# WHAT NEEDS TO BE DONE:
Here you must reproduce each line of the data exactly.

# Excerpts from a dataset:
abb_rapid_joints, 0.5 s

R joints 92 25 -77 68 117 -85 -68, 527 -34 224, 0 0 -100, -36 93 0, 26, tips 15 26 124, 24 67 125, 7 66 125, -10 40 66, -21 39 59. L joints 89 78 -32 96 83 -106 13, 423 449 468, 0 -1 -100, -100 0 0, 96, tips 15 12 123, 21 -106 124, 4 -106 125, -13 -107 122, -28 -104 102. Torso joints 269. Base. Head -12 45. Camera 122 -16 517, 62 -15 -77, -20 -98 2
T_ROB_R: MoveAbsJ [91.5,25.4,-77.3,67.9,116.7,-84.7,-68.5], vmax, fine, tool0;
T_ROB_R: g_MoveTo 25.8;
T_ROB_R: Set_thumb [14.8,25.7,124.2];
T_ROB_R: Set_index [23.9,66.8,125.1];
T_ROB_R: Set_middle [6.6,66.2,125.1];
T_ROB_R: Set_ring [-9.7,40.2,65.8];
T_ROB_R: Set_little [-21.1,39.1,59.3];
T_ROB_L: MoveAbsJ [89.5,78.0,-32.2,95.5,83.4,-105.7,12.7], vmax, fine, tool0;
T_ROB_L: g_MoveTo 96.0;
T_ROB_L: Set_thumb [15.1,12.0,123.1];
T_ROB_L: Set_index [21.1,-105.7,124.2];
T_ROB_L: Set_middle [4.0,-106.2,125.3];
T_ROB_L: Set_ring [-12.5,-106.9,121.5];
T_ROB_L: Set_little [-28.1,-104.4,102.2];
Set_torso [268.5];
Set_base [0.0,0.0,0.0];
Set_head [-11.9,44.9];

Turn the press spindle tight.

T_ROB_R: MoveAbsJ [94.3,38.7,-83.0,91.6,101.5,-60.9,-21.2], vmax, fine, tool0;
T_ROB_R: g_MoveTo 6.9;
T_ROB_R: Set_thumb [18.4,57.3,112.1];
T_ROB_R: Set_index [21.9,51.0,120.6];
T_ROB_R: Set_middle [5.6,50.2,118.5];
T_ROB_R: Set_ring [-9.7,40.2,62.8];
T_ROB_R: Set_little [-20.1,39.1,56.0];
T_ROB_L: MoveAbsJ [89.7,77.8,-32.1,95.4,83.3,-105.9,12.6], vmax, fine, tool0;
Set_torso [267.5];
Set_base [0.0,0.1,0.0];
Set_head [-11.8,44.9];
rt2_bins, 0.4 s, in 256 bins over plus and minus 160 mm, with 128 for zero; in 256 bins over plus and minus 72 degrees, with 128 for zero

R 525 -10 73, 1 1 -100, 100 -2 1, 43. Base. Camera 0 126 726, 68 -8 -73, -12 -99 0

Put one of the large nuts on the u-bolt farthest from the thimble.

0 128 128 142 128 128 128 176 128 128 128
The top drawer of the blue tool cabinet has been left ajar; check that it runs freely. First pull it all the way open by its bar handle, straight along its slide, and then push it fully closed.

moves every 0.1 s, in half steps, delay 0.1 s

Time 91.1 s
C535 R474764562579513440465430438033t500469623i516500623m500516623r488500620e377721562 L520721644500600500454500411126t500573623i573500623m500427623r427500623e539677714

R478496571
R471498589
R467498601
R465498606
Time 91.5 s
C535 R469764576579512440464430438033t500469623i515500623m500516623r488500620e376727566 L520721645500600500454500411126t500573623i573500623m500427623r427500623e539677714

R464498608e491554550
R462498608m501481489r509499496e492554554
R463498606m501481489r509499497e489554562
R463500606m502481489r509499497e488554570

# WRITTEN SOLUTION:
abb_rapid_joints, 0.5 s

R joints 92 25 -77 68 117 -85 -68, 527 -34 224, 0 0 -100, -36 93 0, 26, tips 15 26 124, 24 67 125, 7 66 125, -10 40 66, -21 39 59. L joints 89 78 -32 96 83 -106 13, 423 449 468, 0 -1 -100, -100 0 0, 96, tips 15 12 123, 21 -106 124, 4 -106 125, -13 -107 122, -28 -104 102. Torso joints 269. Base. Head -12 45. Camera 122 -16 517, 62 -15 -77, -20 -98 2
T_ROB_R: MoveAbsJ [91.5,25.4,-77.3,67.9,116.7,-84.7,-68.5], vmax, fine, tool0;
T_ROB_R: g_MoveTo 25.8;
T_ROB_R: Set_thumb [14.8,25.7,124.2];
T_ROB_R: Set_index [23.9,66.8,125.1];
T_ROB_R: Set_middle [6.6,66.2,125.1];
T_ROB_R: Set_ring [-9.7,40.2,65.8];
T_ROB_R: Set_little [-21.1,39.1,59.3];
T_ROB_L: MoveAbsJ [89.5,78.0,-32.2,95.5,83.4,-105.7,12.7], vmax, fine, tool0;
T_ROB_L: g_MoveTo 96.0;
T_ROB_L: Set_thumb [15.1,12.0,123.1];
T_ROB_L: Set_index [21.1,-105.7,124.2];
T_ROB_L: Set_middle [4.0,-106.2,125.3];
T_ROB_L: Set_ring [-12.5,-106.9,121.5];
T_ROB_L: Set_little [-28.1,-104.4,102.2];
Set_torso [268.5];
Set_base [0.0,0.0,0.0];
Set_head [-11.9,44.9];

Turn the press spindle tight.

T_ROB_R: MoveAbsJ [94.3,38.7,-83.0,91.6,101.5,-60.9,-21.2], vmax, fine, tool0;
T_ROB_R: g_MoveTo 6.9;
T_ROB_R: Set_thumb [18.4,57.3,112.1];
T_ROB_R: Set_index [21.9,51.0,120.6];
T_ROB_R: Set_middle [5.6,50.2,118.5];
T_ROB_R: Set_ring [-9.7,40.2,62.8];
T_ROB_R: Set_little [-20.1,39.1,56.0];
T_ROB_L: MoveAbsJ [89.7,77.8,-32.1,95.4,83.3,-105.9,12.6], vmax, fine, tool0;
Set_torso [267.5];
Set_base [0.0,0.1,0.0];
Set_head [-11.8,44.9];
rt2_bins, 0.4 s, in 256 bins over plus and minus 160 mm, with 128 for zero; in 256 bins over plus and minus 72 degrees, with 128 for zero

R 525 -10 73, 1 1 -100, 100 -2 1, 43. Base. Camera 0 126 726, 68 -8 -73, -12 -99 0

Put one of the large nuts on the u-bolt farthest from the thimble.

0 128 128 142 128 128 128 176 128 128 128
The top drawer of the blue tool cabinet has been left ajar; check that it runs freely. First pull it all the way open by its bar handle, straight along its slide, and then push it fully closed.

moves every 0.1 s, in half steps, delay 0.1 s

Time 91.1 s
C535 R474764562579513440465430438033t500469623i516500623m500516623r488500620e377721562 L520721644500600500454500411126t500573623i573500623m500427623r427500623e539677714

R478496571
R471498589
R467498601
R465498606
Time 91.5 s
C535 R469764576579512440464430438033t500469623i515500623m500516623r488500620e376727566 L520721645500600500454500411126t500573623i573500623m500427623r427500623e539677714

R464498608e491554550
R462498608m501481489r509499496e492554554
R463498606m501481489r509499497e489554562
R463500606m502481489r509499497e488554570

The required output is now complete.